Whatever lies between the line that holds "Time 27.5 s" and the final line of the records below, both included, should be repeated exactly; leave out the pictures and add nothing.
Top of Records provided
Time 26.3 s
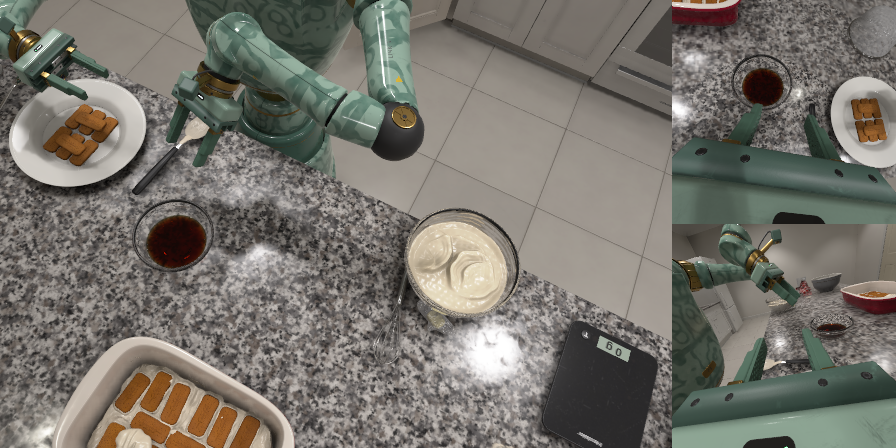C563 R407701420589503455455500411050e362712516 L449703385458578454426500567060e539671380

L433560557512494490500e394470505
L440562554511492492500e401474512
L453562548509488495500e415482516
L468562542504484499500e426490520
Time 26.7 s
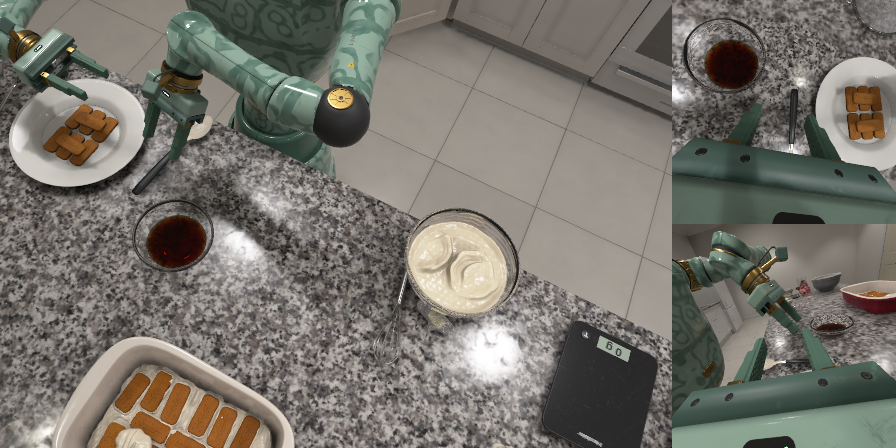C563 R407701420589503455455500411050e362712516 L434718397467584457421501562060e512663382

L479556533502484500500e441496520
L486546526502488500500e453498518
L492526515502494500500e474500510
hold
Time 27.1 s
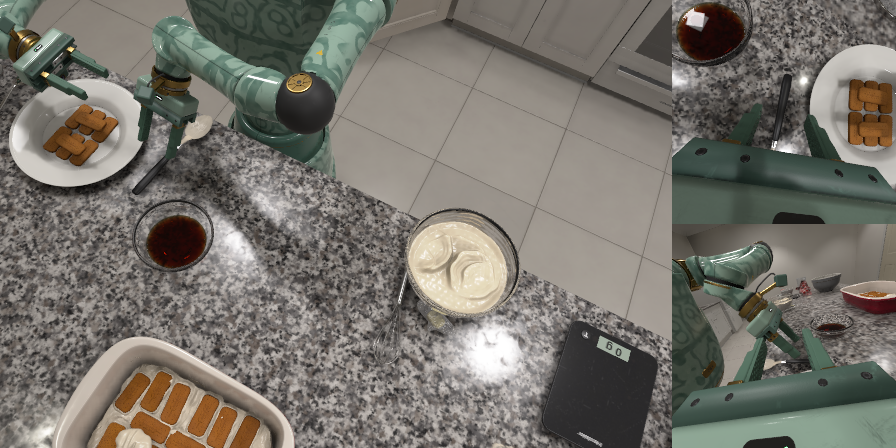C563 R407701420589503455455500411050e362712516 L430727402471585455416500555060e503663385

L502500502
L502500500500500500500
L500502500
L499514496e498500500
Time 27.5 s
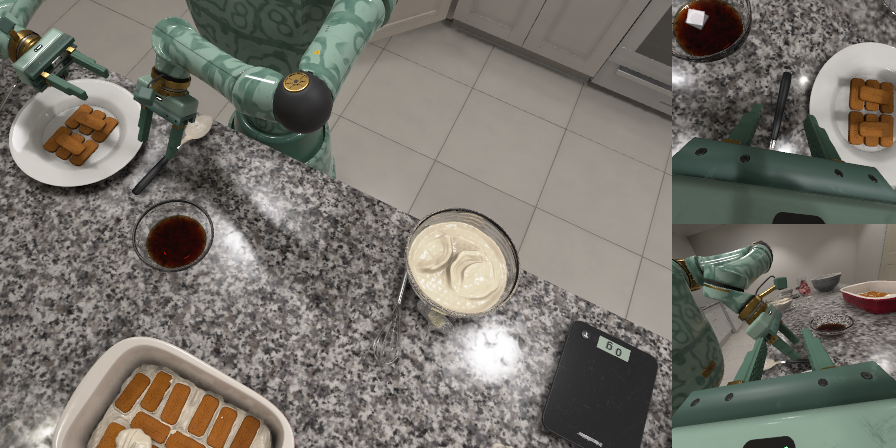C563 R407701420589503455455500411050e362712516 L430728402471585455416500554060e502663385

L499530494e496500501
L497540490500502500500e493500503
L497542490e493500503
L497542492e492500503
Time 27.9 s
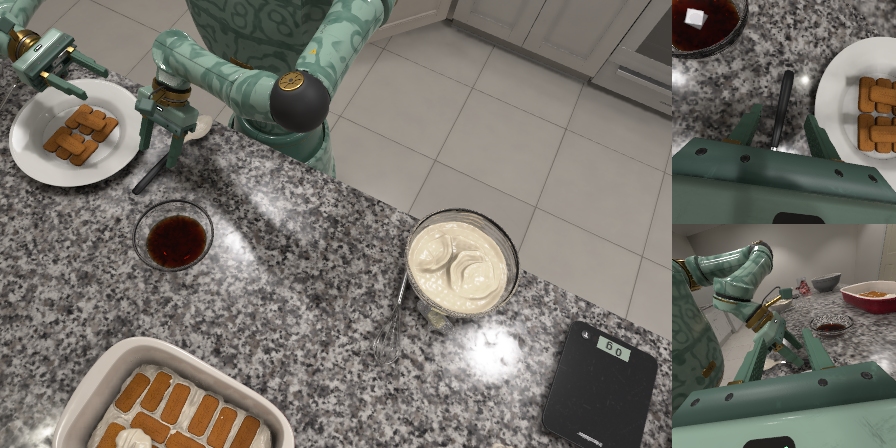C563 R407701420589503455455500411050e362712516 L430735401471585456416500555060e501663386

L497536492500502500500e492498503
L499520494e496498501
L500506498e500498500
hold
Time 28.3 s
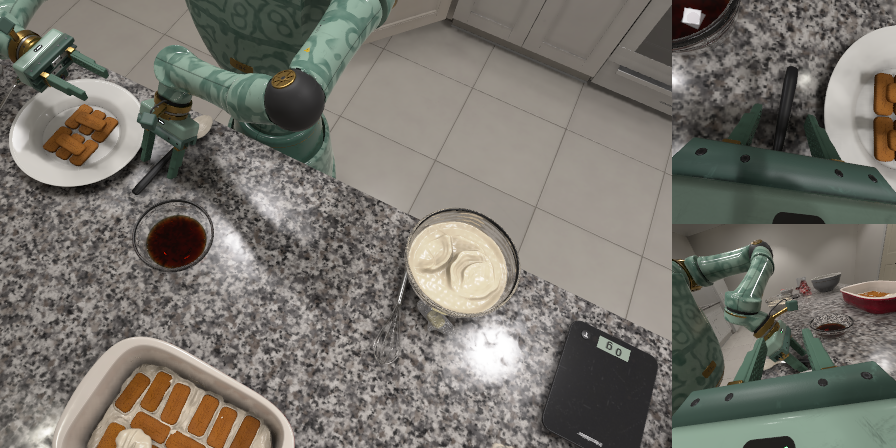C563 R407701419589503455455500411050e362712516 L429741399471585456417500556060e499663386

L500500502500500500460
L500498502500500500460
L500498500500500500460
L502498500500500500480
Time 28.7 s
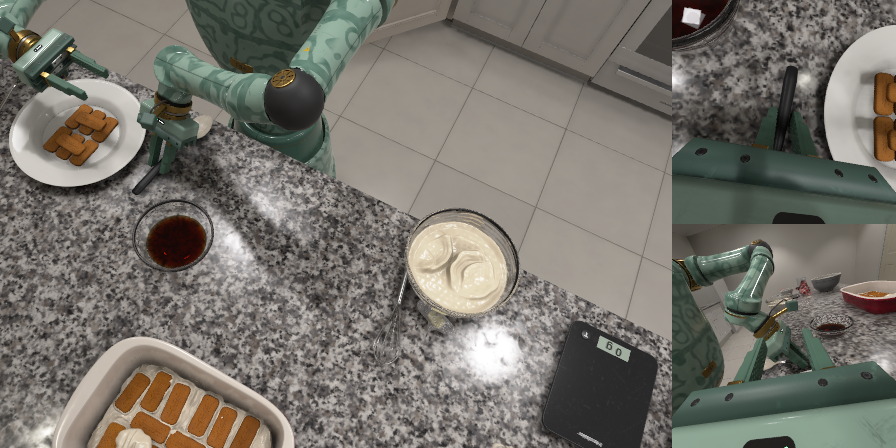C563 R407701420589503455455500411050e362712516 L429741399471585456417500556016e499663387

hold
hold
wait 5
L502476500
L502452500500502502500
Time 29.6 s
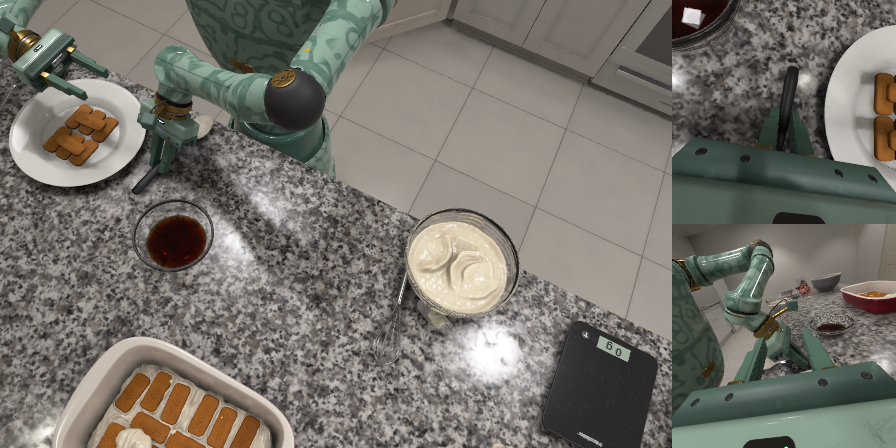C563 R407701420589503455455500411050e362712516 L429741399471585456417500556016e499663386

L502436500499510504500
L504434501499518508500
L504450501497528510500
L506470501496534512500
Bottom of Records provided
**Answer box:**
Time 27.5 s
C563 R407701420589503455455500411050e362712516 L430728402471585455416500554060e502663385

L499530494e496500501
L497540490500502500500e493500503
L497542490e493500503
L497542492e492500503
Time 27.9 s
C563 R407701420589503455455500411050e362712516 L430735401471585456416500555060e501663386

L497536492500502500500e492498503
L499520494e496498501
L500506498e500498500
hold
Time 28.3 s
C563 R407701419589503455455500411050e362712516 L429741399471585456417500556060e499663386

L500500502500500500460
L500498502500500500460
L500498500500500500460
L502498500500500500480
Time 28.7 s
C563 R407701420589503455455500411050e362712516 L429741399471585456417500556016e499663387

hold
hold
wait 5
L502476500
L502452500500502502500
Time 29.6 s
C563 R407701420589503455455500411050e362712516 L429741399471585456417500556016e499663386

L502436500499510504500
L504434501499518508500
L504450501497528510500
L506470501496534512500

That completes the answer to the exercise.